Neue Leiterin des Münchner Spielzeugmuseums: Puppen finde ich gruselig

Helena Steiger ist die neue Leiterin des Münchner Spielzeugmuseums. Sie ist in einem Haus voller Spielsachen groß geworden – damit spielen durfte sie nicht.
von  Jasmin Menrad
Die zwei Puppen vorne rechts heißen Hans und Gretchen und stammen aus dem Jahr 1909.
Die zwei Puppen vorne rechts heißen Hans und Gretchen und stammen aus dem Jahr 1909. © Jasmin Menrad

Eine Puppenstubn mit Enzian-Schnaps auf dem Schrank, Zinkkanonen aus dem 18. Jahrhundert und Laufpuppen, die ihr Innerstes offenbaren: Im Turm des Alten Rathauses befindet sich – ähnlich einer Puppenstube – seit Dezember 1983 das Spielzeugmuseum.

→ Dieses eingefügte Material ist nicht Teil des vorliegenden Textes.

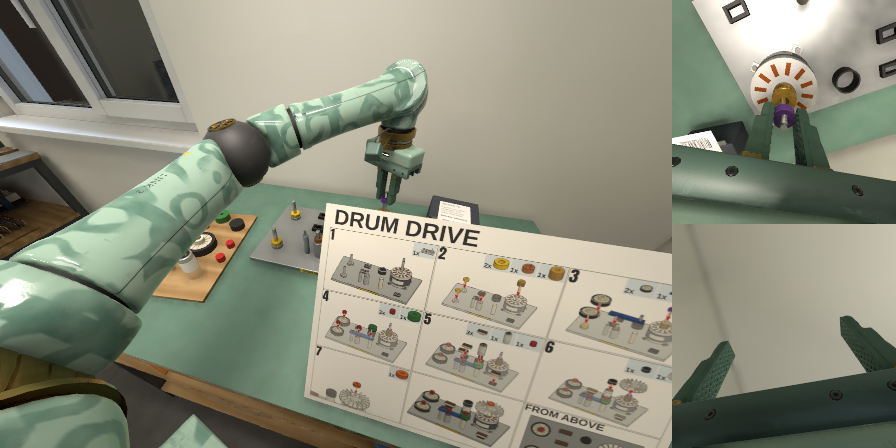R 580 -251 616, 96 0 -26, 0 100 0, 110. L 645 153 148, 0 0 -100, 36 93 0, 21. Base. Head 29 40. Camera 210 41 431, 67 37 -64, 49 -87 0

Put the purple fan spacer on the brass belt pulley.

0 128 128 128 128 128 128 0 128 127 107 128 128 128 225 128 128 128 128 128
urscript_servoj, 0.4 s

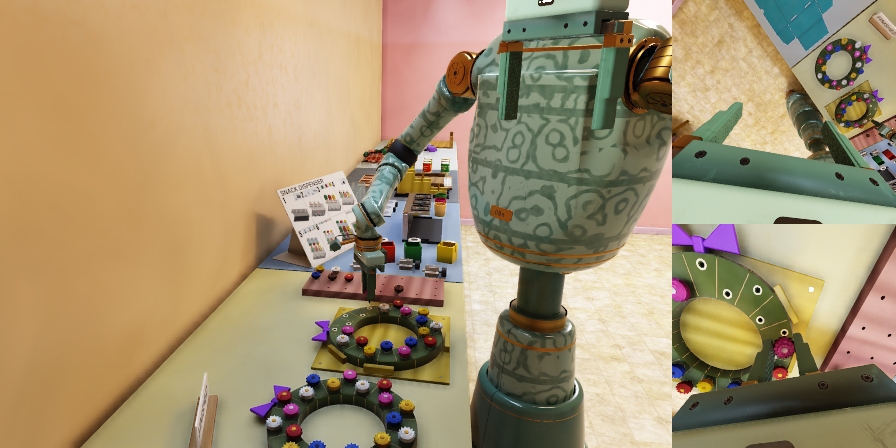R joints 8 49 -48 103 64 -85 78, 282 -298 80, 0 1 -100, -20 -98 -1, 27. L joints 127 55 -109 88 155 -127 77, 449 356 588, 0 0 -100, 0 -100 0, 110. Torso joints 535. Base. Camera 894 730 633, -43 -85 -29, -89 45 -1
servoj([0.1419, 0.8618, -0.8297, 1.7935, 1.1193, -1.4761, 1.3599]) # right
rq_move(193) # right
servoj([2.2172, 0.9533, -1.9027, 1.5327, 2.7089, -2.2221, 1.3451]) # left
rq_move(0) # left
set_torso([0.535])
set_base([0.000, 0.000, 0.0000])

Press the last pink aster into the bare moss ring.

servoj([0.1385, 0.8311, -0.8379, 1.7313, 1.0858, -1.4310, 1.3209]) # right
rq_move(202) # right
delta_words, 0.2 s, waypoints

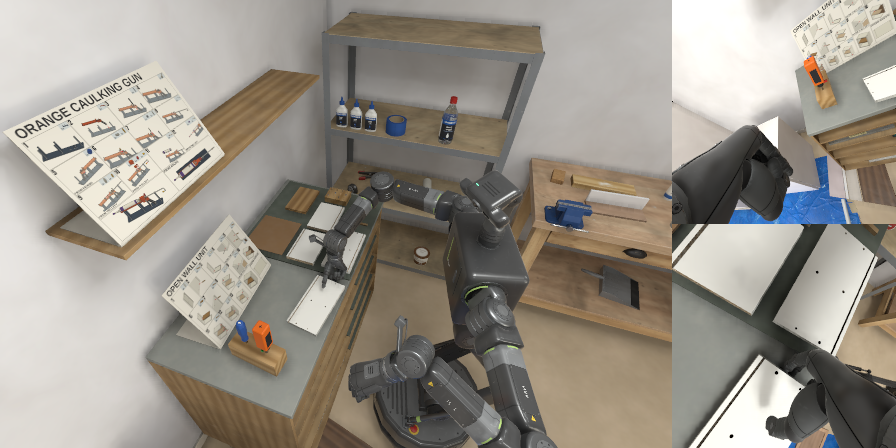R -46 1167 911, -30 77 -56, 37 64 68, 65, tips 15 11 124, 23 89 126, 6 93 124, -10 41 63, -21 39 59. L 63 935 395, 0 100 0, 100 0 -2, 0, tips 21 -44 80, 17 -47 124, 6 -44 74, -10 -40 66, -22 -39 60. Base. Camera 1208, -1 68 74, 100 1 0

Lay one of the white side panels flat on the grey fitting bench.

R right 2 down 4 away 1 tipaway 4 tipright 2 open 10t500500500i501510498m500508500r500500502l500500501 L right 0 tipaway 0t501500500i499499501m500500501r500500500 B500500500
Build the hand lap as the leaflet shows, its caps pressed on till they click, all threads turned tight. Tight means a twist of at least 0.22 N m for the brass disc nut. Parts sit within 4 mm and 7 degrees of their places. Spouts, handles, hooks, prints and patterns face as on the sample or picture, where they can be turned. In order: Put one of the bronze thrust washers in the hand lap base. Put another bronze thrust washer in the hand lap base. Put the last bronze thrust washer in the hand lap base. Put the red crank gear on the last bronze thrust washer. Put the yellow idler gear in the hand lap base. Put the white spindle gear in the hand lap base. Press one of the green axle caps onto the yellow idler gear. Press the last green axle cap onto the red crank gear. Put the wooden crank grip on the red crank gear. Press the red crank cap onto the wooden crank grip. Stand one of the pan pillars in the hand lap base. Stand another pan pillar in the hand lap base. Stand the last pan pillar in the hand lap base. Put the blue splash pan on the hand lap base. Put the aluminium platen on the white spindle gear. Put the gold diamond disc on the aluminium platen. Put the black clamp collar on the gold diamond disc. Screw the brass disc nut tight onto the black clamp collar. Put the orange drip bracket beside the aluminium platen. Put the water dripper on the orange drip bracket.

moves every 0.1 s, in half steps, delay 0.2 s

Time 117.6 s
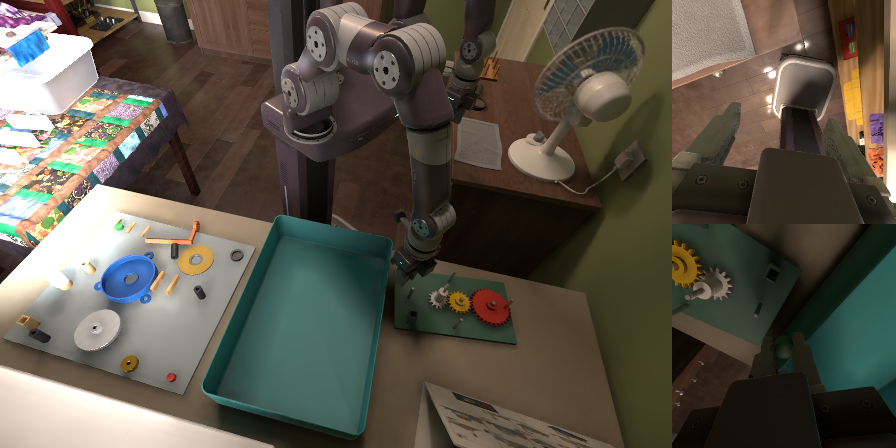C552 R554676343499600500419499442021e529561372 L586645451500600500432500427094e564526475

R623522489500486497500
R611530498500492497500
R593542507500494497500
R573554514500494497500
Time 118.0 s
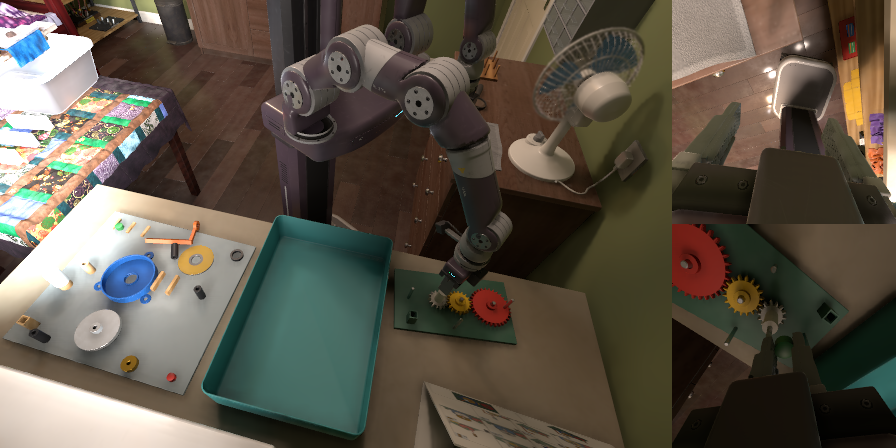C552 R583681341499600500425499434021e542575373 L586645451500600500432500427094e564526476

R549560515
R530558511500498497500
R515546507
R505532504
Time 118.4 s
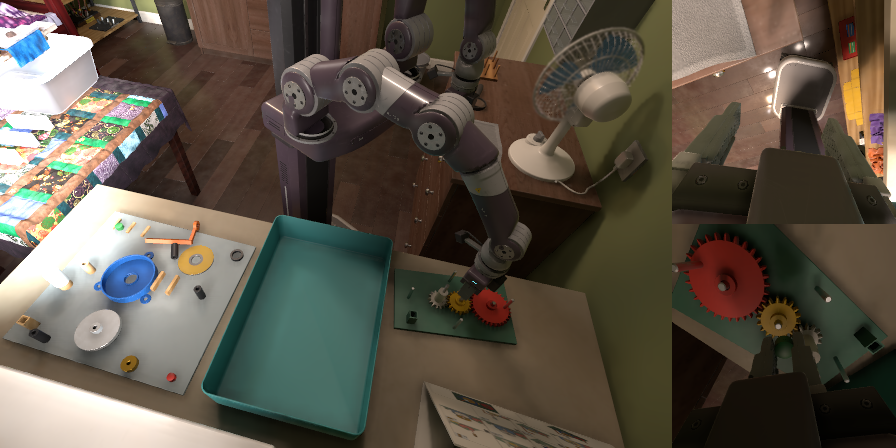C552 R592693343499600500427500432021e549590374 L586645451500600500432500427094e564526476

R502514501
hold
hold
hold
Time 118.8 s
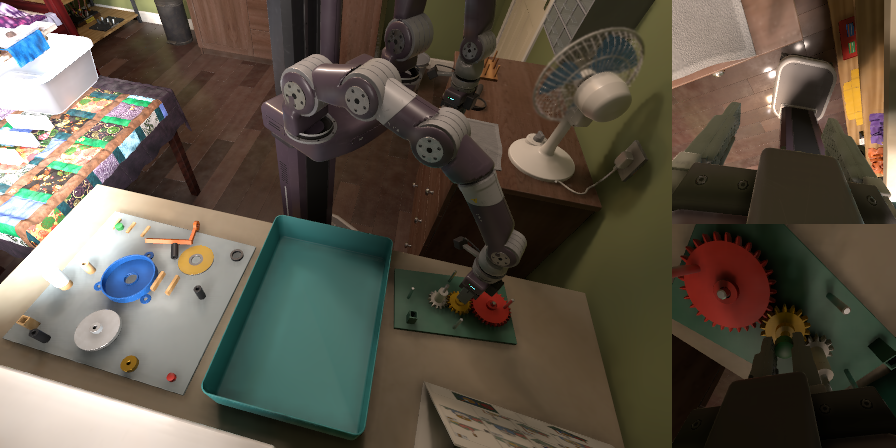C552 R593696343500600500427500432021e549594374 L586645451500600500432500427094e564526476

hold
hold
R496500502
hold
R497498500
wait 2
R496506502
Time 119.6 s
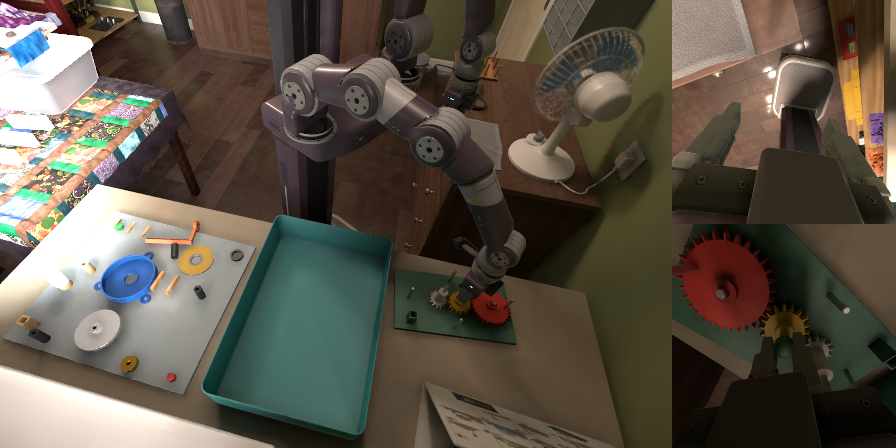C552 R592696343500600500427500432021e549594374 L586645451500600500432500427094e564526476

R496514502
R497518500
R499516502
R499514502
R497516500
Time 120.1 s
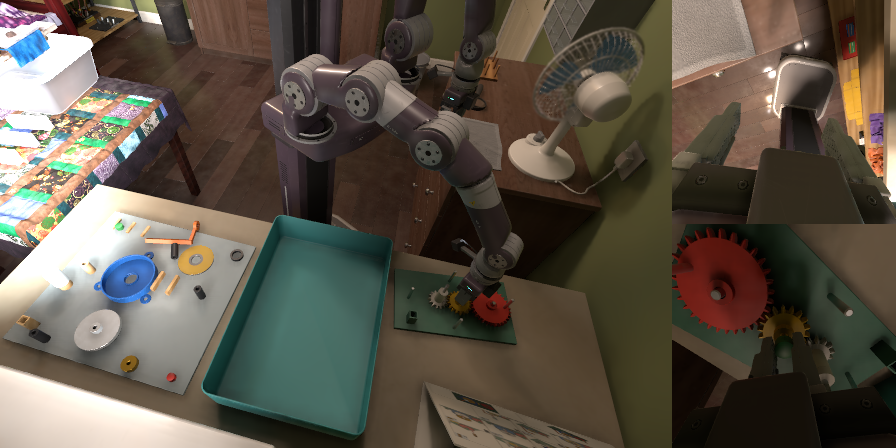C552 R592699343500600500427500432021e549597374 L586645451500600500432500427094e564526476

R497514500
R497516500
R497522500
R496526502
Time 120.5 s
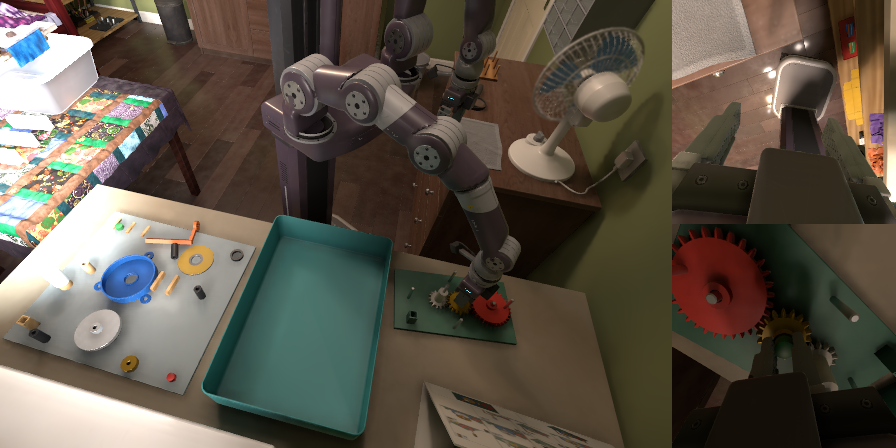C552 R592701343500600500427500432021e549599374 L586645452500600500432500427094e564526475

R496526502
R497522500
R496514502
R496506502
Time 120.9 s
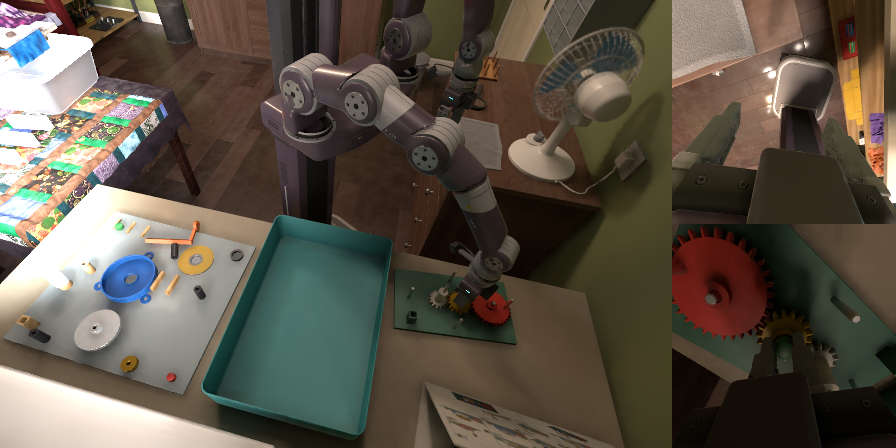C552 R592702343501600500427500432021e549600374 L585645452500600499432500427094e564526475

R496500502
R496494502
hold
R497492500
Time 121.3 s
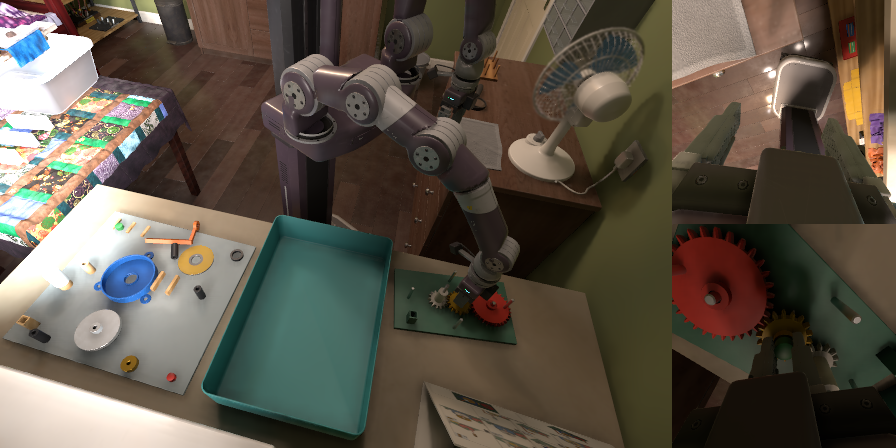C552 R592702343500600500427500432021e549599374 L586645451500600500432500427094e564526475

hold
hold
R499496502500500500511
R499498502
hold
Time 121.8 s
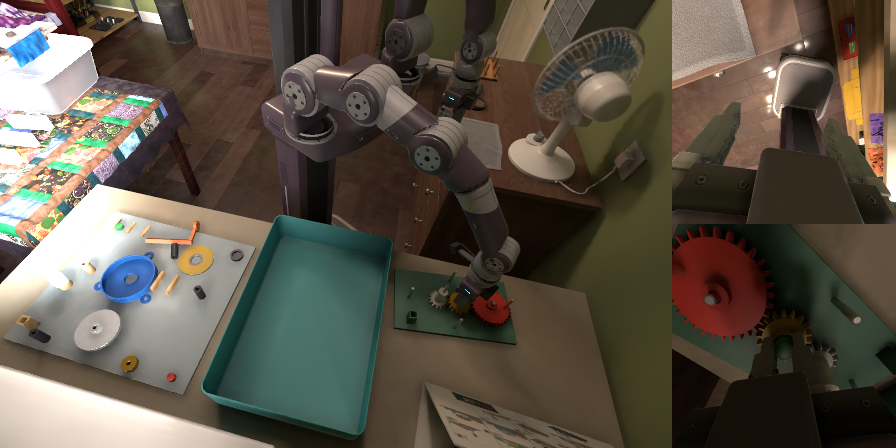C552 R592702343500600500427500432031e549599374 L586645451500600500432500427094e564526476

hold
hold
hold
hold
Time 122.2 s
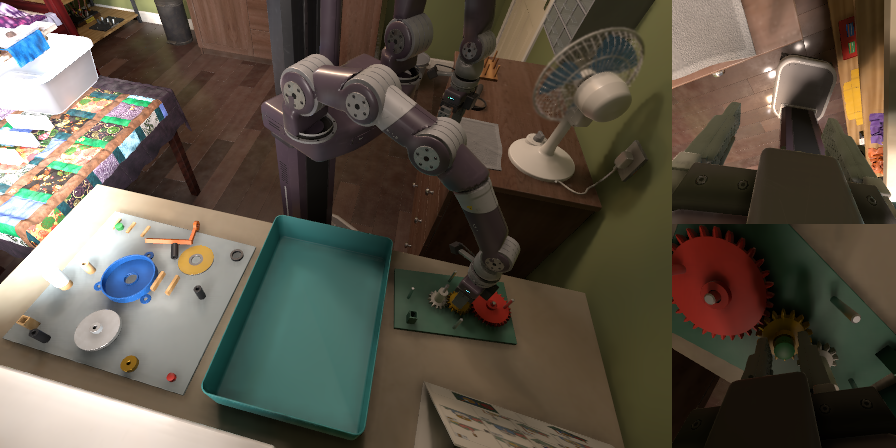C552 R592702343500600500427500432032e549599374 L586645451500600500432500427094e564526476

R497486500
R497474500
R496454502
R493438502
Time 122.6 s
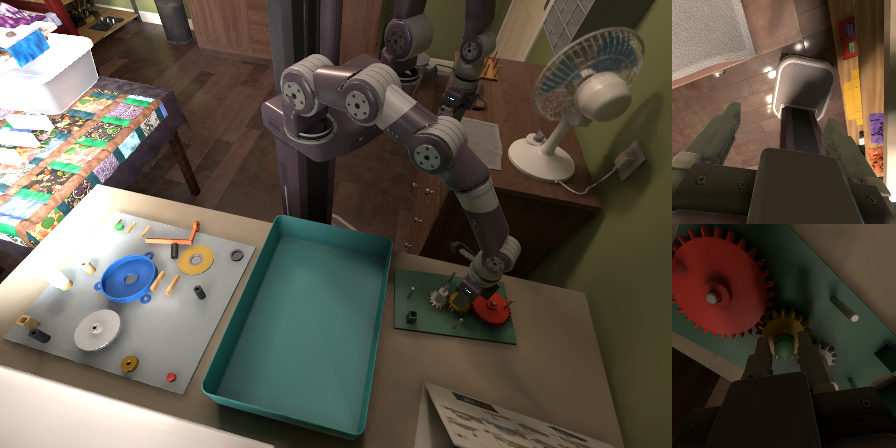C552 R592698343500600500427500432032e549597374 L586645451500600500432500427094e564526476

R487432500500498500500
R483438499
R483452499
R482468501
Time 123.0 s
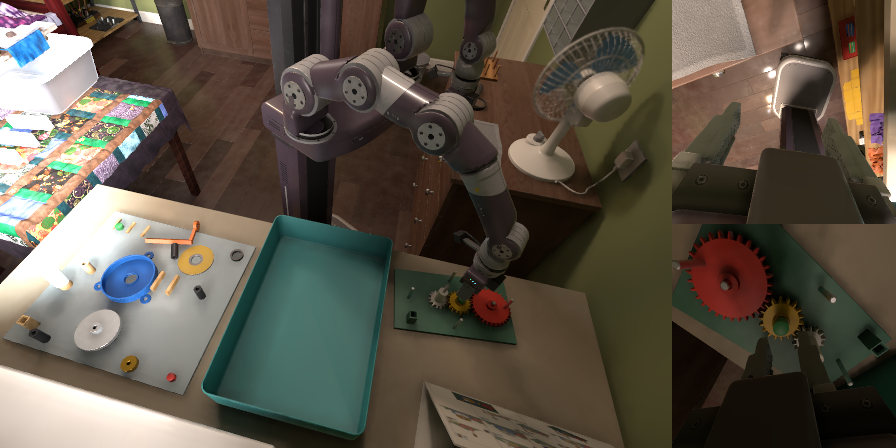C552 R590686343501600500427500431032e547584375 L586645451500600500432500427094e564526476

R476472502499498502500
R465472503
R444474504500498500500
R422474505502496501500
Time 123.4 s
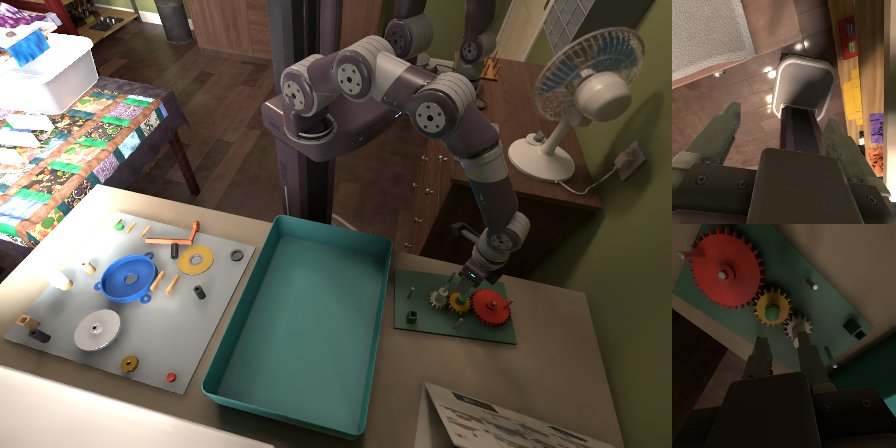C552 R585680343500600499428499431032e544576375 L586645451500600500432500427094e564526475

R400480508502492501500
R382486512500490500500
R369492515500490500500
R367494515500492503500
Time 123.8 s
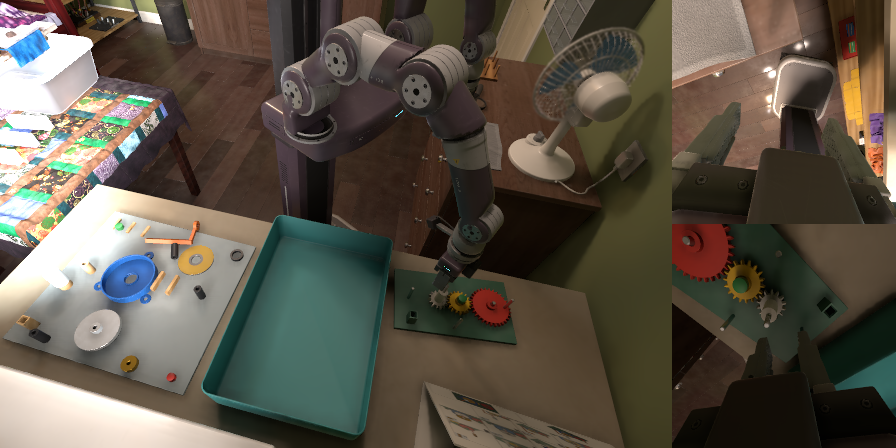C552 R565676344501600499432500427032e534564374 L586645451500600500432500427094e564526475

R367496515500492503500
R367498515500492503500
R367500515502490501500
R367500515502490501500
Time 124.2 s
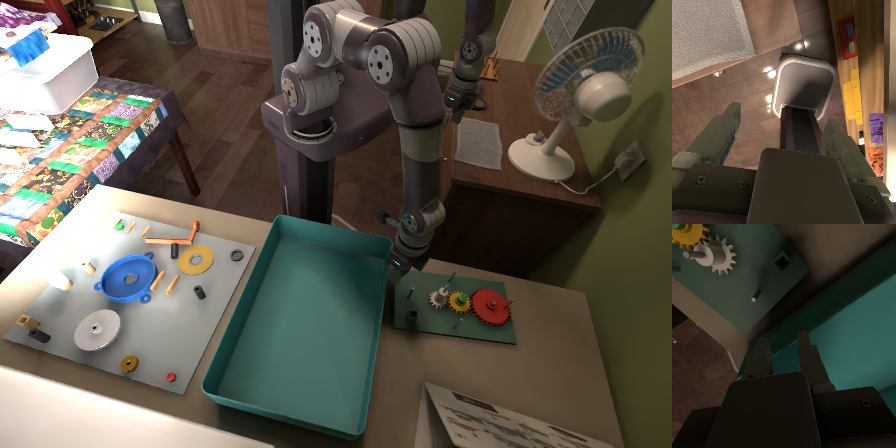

Das Museum ist ein Familienunternehmen und wurde auf Initiative des ehemaligen AZ-Karikaturisten, Autors und Regisseurs Ivan Steiger (80) gegründet. Jetzt übernimmt seine Tochter Helena Steiger die Leitung des Museums. Wer schon mal dort war, hat sicher ihre Sammlung von Christbaumschmuck im obersten Stockwerk bewundert.

AZ: Was hatten Sie als Kind für Spielsachen?
HELENA STEIGER: Ganz normale 60er-, 70er-Jahre-Spielsachen. Meine sieben Jahre jüngere Schwester hat mit Barbies gespielt, aber nur mit den aktuellen Modellen. Die alten Barbies sehen Sie oben im dritten Stock – die weißen Barbies. Damals war Weißsein in, braun gebrannt war die Landbevölkerung. Die Barbiesammlung gehört meiner Schwester, die sie mit meinem Vater aufgebaut hat.

Was haben Sie gesammelt?
Alten Christbaumschmuck. Dann gab es früher etwas, das hieß Winterhilfswerk. Da sind die Kinder mit Sparbüchsen unterwegs gewesen, um für Kinder in Not zu sammeln. Wenn man gespendet hat, hat man etwas bekommen: Porzellanschmetterlinge zum Anstecken, Figürchen, Büchlein.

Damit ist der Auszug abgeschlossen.